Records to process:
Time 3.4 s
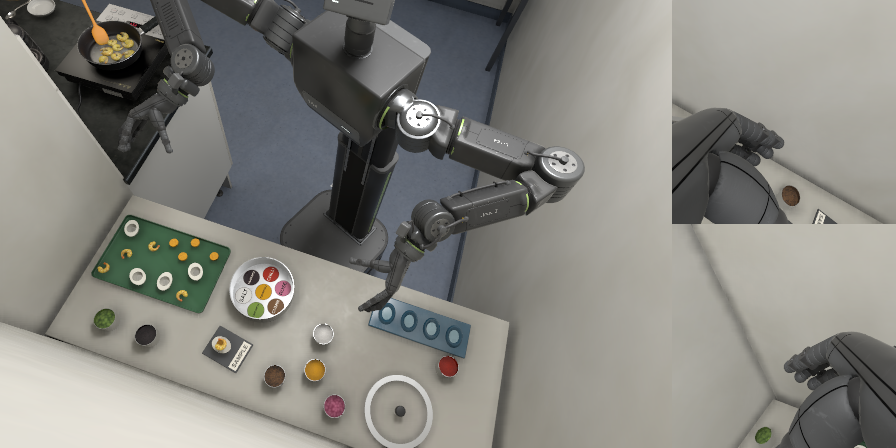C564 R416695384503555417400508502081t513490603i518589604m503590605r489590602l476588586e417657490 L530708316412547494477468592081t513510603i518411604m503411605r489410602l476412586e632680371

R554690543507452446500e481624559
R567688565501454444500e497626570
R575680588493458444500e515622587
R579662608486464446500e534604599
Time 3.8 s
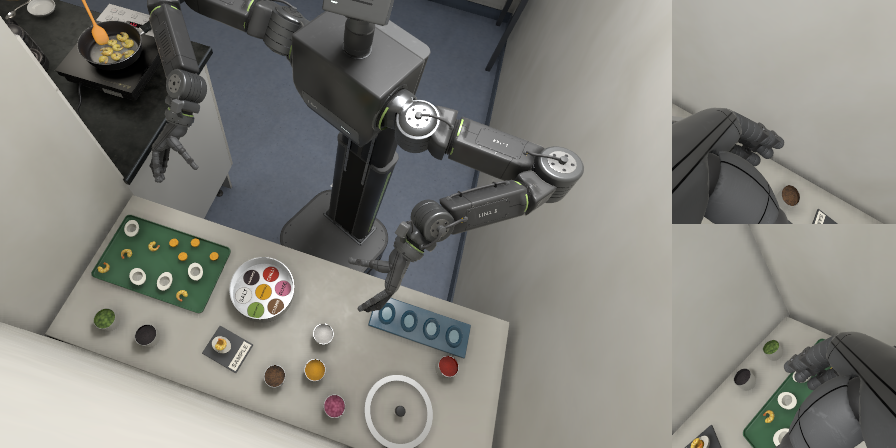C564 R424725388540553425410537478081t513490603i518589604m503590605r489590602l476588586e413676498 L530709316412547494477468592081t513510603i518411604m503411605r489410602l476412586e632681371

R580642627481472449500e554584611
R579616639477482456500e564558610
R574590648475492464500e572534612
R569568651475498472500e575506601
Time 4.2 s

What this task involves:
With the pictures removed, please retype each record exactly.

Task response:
Time 3.4 s
C564 R416695384503555417400508502081t513490603i518589604m503590605r489590602l476588586e417657490 L530708316412547494477468592081t513510603i518411604m503411605r489410602l476412586e632680371

R554690543507452446500e481624559
R567688565501454444500e497626570
R575680588493458444500e515622587
R579662608486464446500e534604599
Time 3.8 s
C564 R424725388540553425410537478081t513490603i518589604m503590605r489590602l476588586e413676498 L530709316412547494477468592081t513510603i518411604m503411605r489410602l476412586e632681371

R580642627481472449500e554584611
R579616639477482456500e564558610
R574590648475492464500e572534612
R569568651475498472500e575506601
Time 4.2 s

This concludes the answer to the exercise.